FAQPage is a JSON-LD schema type that marks up question and answer pairs on a page so engines can lift them directly into AI-generated answers. It is one of the highest-impact AEO signals because the answer is already formatted as a discrete claim, which is exactly what an AI engine needs to cite. The questions in the schema must match the visible questions on the page.

Months, not weeks. Each AI engine refreshes its index on a different cycle. Perplexity tends to be fastest, Google AI Overviews next, ChatGPT and Claude lag because their training-data refreshes are less frequent. Expect first measurable citations within 60 to 90 days of a clean implementation, meaningful share of voice within six months.

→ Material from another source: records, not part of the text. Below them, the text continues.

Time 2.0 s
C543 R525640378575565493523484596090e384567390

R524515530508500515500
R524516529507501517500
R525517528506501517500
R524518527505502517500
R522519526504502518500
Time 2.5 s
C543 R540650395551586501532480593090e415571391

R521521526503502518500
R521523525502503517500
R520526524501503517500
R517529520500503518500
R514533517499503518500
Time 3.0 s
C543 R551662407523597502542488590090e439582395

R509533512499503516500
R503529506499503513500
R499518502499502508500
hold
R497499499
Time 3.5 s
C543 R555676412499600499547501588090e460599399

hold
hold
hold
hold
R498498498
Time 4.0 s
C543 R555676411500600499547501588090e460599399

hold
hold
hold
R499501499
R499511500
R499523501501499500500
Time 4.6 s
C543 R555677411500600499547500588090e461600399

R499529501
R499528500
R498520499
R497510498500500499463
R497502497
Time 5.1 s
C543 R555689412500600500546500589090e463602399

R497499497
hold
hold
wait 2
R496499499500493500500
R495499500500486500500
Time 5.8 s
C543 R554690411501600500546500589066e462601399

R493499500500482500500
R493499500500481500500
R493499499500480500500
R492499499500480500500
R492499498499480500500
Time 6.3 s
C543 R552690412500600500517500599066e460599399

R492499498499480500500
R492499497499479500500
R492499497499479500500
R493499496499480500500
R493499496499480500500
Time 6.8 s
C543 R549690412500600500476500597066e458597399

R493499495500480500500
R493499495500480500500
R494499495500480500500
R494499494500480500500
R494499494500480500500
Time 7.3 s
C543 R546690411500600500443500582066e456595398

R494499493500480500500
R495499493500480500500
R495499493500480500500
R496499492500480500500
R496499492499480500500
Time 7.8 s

Yes for the foundational layer. The basics (llms.txt, Organization and FAQPage schema, named author meta tags, sitemap, allowing AI crawlers in robots.txt) are technical work any competent developer can do in a day. Where agencies add value is in ongoing content strategy, citation tracking, structured data depth, and the iterative tuning that turns a baseline into market-leading citation share.